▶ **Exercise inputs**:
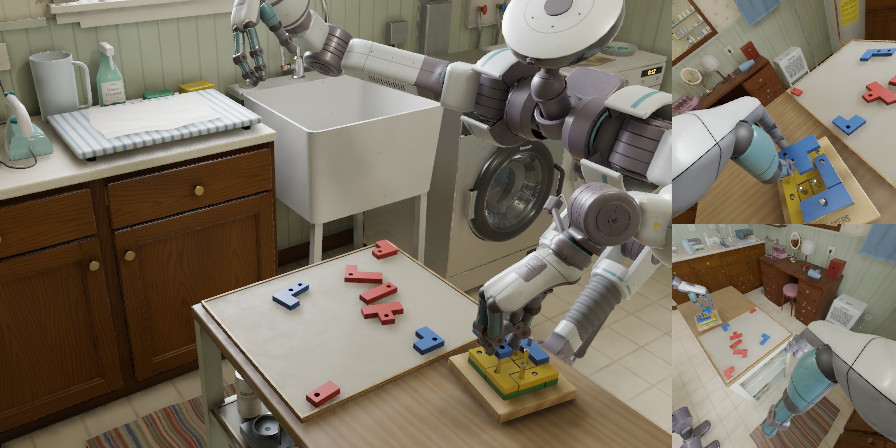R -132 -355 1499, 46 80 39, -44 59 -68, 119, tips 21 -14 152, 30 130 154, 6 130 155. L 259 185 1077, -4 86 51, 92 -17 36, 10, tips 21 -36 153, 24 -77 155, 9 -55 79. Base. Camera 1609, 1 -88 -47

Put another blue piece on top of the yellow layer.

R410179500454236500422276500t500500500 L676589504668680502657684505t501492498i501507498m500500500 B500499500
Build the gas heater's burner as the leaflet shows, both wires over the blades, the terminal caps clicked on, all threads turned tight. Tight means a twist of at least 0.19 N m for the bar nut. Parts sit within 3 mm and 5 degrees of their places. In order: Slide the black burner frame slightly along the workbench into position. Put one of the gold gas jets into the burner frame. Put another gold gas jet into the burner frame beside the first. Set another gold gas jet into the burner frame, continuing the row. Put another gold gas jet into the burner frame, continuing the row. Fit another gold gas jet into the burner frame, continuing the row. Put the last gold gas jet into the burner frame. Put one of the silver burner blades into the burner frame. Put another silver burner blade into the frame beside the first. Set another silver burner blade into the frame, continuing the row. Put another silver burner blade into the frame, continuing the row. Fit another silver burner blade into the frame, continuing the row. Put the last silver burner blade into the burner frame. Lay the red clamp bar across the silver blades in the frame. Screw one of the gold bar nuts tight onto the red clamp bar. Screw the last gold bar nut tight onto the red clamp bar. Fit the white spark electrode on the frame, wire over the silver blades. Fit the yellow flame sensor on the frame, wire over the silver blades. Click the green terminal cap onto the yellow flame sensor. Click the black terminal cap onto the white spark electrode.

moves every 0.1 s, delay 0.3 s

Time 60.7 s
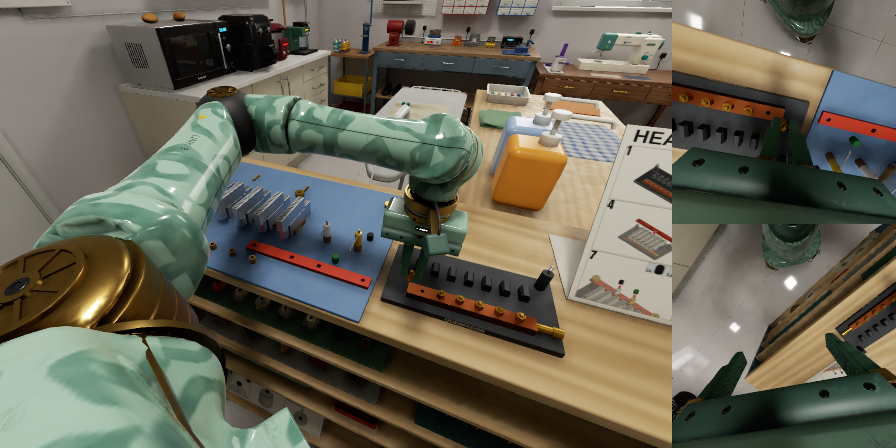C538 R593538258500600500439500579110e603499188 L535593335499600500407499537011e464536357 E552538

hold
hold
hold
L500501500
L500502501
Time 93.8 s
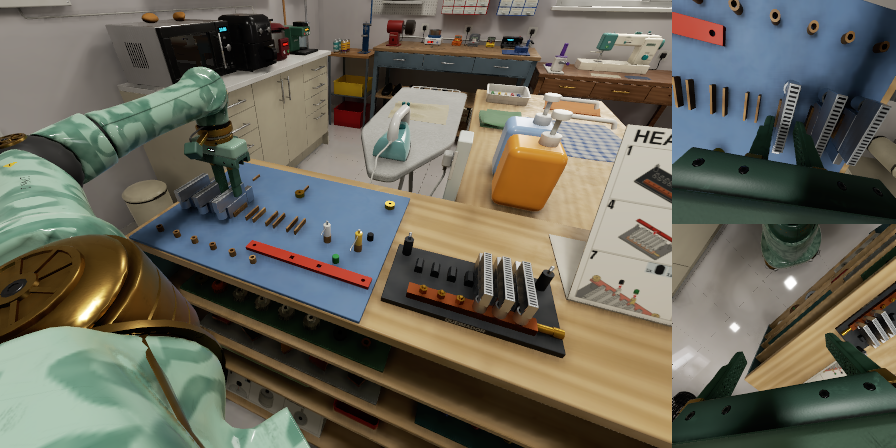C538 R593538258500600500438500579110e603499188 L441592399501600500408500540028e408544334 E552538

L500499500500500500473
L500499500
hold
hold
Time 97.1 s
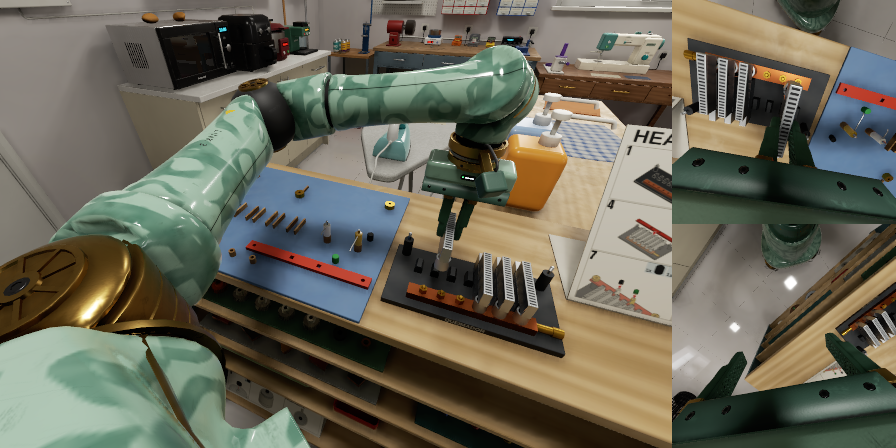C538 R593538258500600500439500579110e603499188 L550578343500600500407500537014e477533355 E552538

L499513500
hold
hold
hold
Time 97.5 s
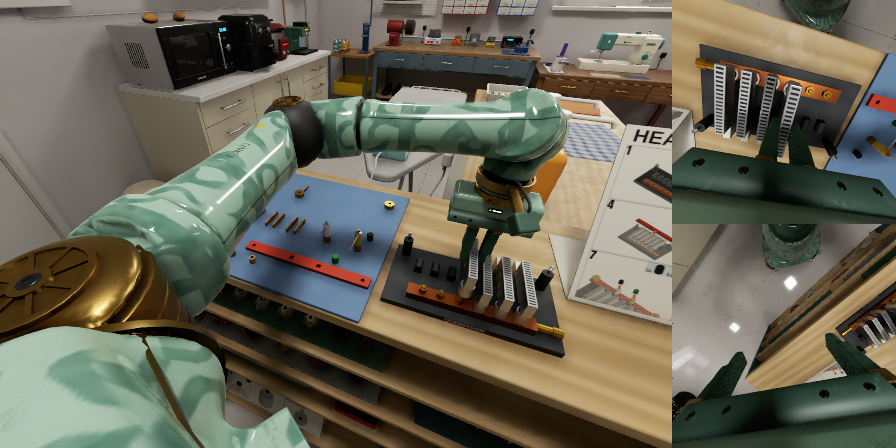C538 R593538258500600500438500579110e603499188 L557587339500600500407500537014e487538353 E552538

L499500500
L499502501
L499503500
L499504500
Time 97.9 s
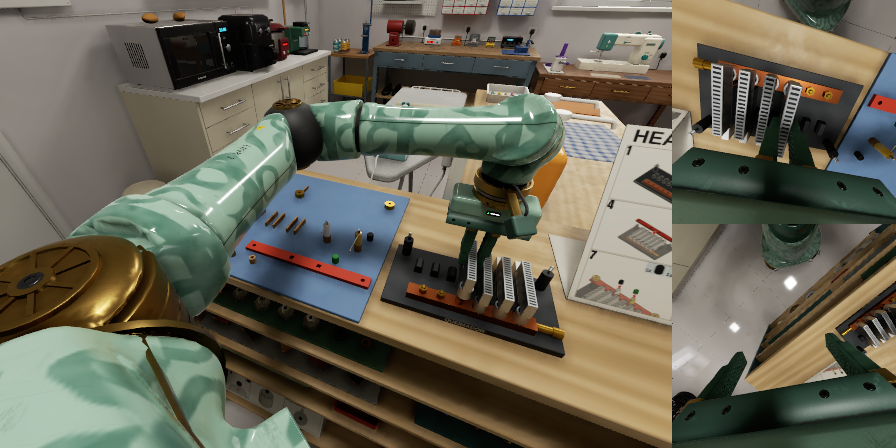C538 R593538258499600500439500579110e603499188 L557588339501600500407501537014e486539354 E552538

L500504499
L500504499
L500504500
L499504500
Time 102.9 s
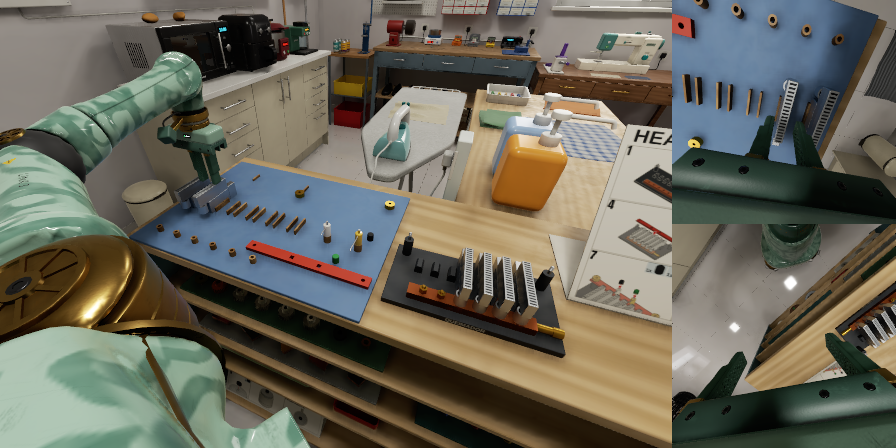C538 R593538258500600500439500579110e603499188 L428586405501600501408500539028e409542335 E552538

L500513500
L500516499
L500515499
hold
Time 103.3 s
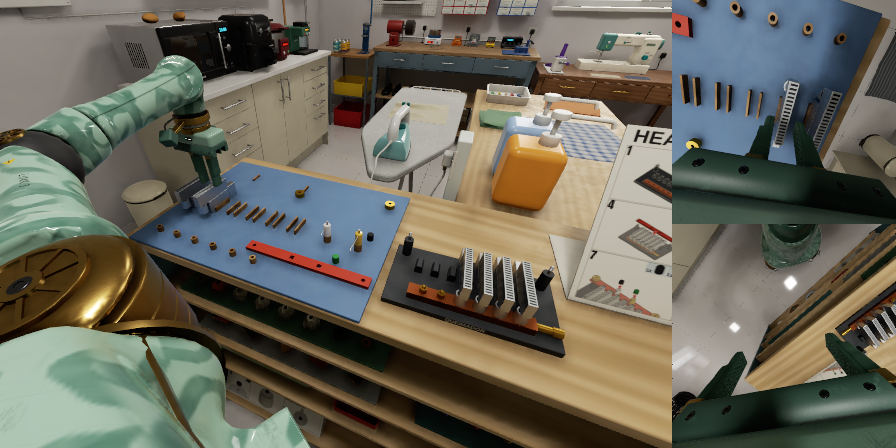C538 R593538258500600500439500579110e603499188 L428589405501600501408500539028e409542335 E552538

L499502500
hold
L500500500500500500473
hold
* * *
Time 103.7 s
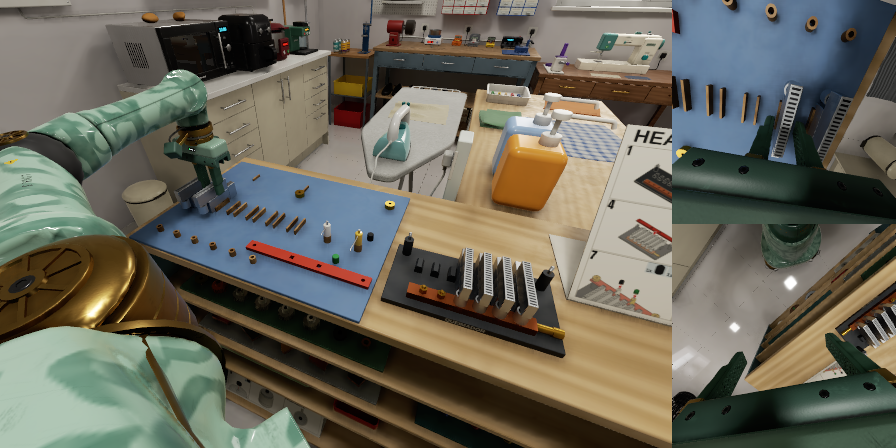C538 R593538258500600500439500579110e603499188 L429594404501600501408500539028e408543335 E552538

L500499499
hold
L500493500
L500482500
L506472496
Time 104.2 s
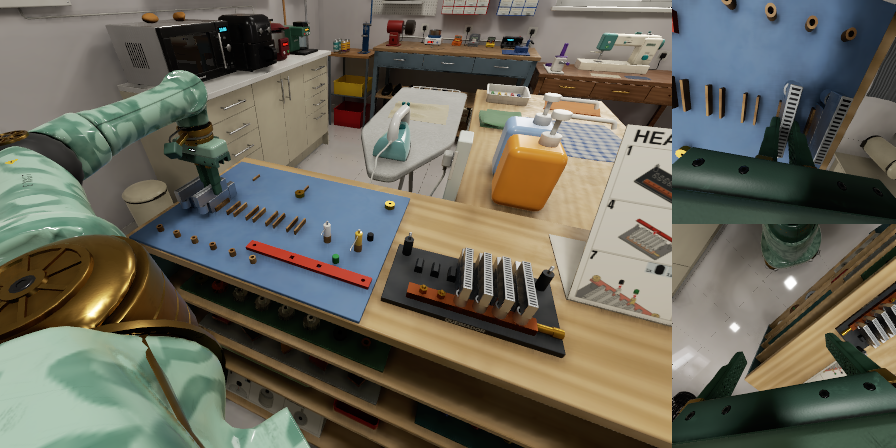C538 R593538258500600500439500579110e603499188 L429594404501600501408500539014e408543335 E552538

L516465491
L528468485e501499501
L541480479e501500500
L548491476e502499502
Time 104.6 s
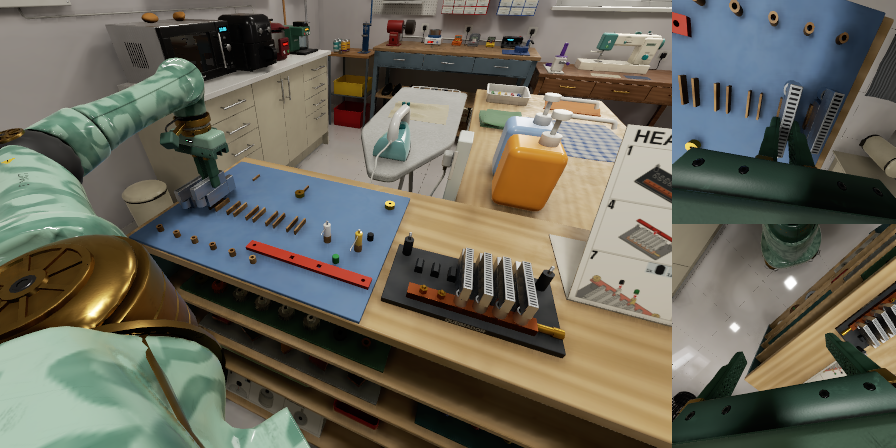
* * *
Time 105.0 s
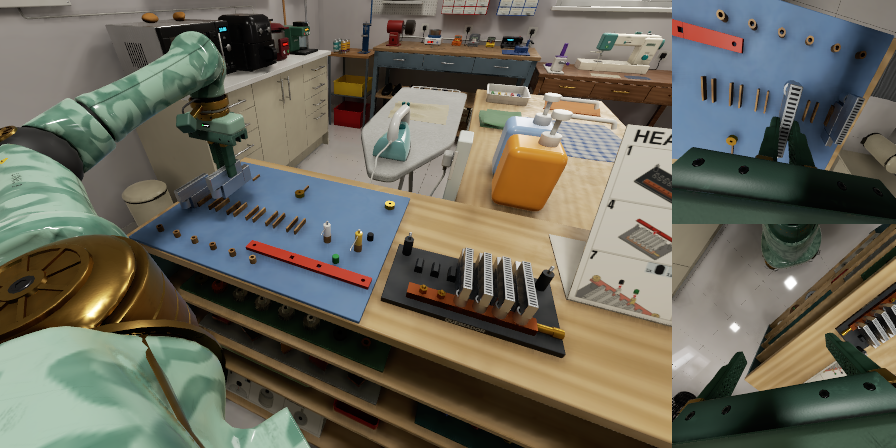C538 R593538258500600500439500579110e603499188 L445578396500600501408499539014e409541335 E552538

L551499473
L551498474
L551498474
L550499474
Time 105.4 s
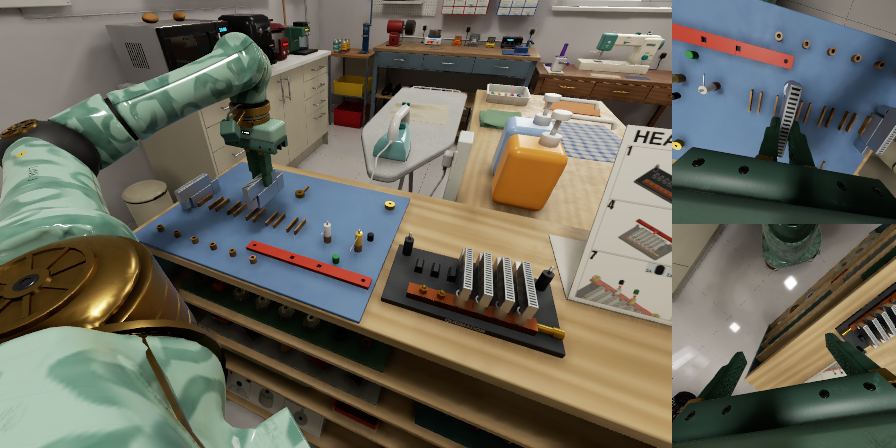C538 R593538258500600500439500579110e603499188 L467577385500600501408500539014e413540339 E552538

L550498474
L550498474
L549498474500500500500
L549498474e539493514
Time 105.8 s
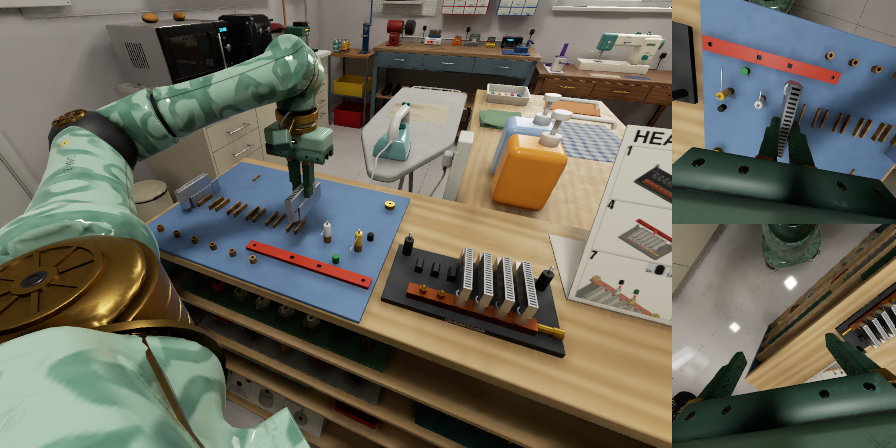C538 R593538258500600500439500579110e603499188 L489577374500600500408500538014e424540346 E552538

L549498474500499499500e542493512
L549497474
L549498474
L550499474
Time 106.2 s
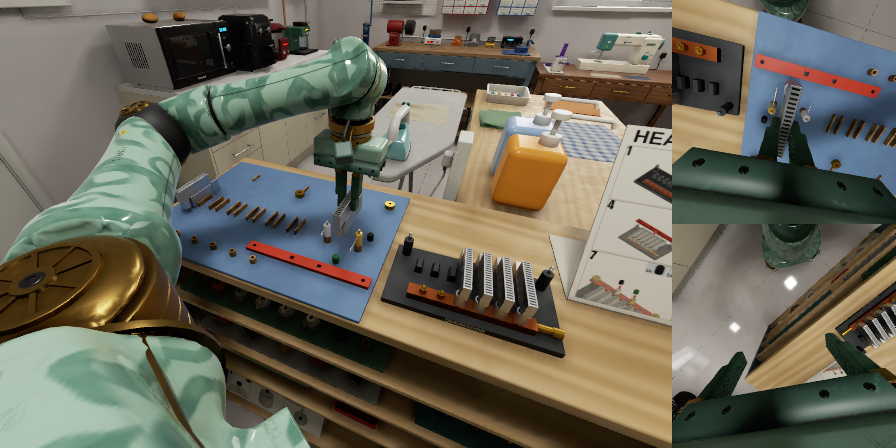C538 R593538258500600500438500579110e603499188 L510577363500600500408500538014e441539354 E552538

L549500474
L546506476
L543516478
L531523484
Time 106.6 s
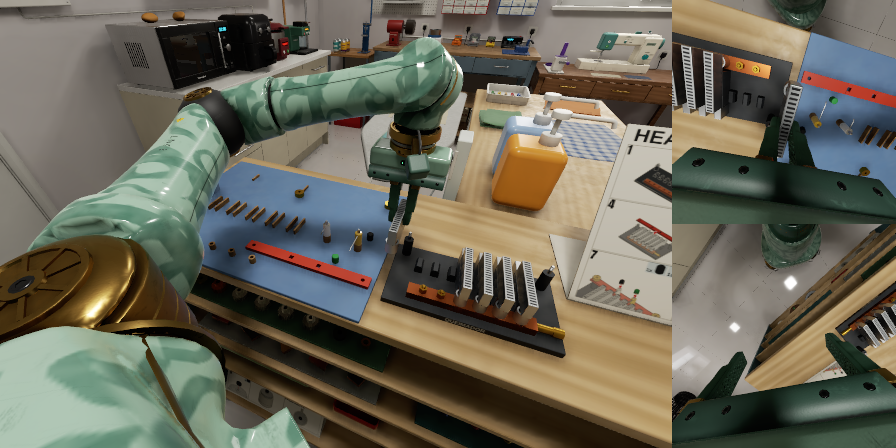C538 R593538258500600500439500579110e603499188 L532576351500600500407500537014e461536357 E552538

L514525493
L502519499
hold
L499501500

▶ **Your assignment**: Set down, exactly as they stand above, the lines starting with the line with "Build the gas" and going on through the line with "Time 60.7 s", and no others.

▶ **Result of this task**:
Build the gas heater's burner as the leaflet shows, both wires over the blades, the terminal caps clicked on, all threads turned tight. Tight means a twist of at least 0.19 N m for the bar nut. Parts sit within 3 mm and 5 degrees of their places. In order: Slide the black burner frame slightly along the workbench into position. Put one of the gold gas jets into the burner frame. Put another gold gas jet into the burner frame beside the first. Set another gold gas jet into the burner frame, continuing the row. Put another gold gas jet into the burner frame, continuing the row. Fit another gold gas jet into the burner frame, continuing the row. Put the last gold gas jet into the burner frame. Put one of the silver burner blades into the burner frame. Put another silver burner blade into the frame beside the first. Set another silver burner blade into the frame, continuing the row. Put another silver burner blade into the frame, continuing the row. Fit another silver burner blade into the frame, continuing the row. Put the last silver burner blade into the burner frame. Lay the red clamp bar across the silver blades in the frame. Screw one of the gold bar nuts tight onto the red clamp bar. Screw the last gold bar nut tight onto the red clamp bar. Fit the white spark electrode on the frame, wire over the silver blades. Fit the yellow flame sensor on the frame, wire over the silver blades. Click the green terminal cap onto the yellow flame sensor. Click the black terminal cap onto the white spark electrode.

moves every 0.1 s, delay 0.3 s

Time 60.7 s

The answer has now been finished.